In-space logistics and servicing: Satellite servicing, orbital mobility, debris removal, and inspection capabilities from companies such as Northrop Grumman (MEV), Astroscale, Orbit Fab, and Starfish Space are early enough that architectural decisions haven't yet fully hardened. This is the rare case where optionality can be designed from first principles rather than recovered after deployment. The companies that preserve multi-payer architecture (government servicing, commercial life extension, debris removal), build for repeatability (standardized interfaces, learning curves), and maintain flexibility (multiple orbital regimes, diverse mission profiles) will define the market structure for the next two decades. Those that optimize for single anchor customers or bespoke mission profiles may succeed as contractors but will struggle to scale beyond their initial programs.
The pattern is consistent across these domains: optionality is cheapest to preserve early and prohibitively expensive to recover later. For companies and investors making long-lived infrastructure commitments over the next 12-24 months, the five scorecard questions — multi-payer design, repeatability, substitute robustness, risk allocation, architectural flexibility — should be asked explicitly before architectural decisions harden, not assumed to resolve themselves during go-to-market execution.
Some systems should be mission-optimized.
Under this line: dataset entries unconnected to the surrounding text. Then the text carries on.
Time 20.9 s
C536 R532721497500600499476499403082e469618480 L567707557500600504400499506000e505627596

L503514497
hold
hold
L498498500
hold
That's often the right answer when performance requirements genuinely preclude flexibility, when government is the only plausible long-term customer, or when mission criticality justifies accepting vendor lock-in and bespoke architectures. But that should be a deliberate choice backed by clear strategic analysis, not an accident that becomes visible only years later when commercial markets fail to materialize despite early assumptions.
Confusion between dual-use intent and dual-use capability has misallocated billions across the space economy. The distinction lies in architecture, not aspiration. And architecture is determined in the decisions being made right now.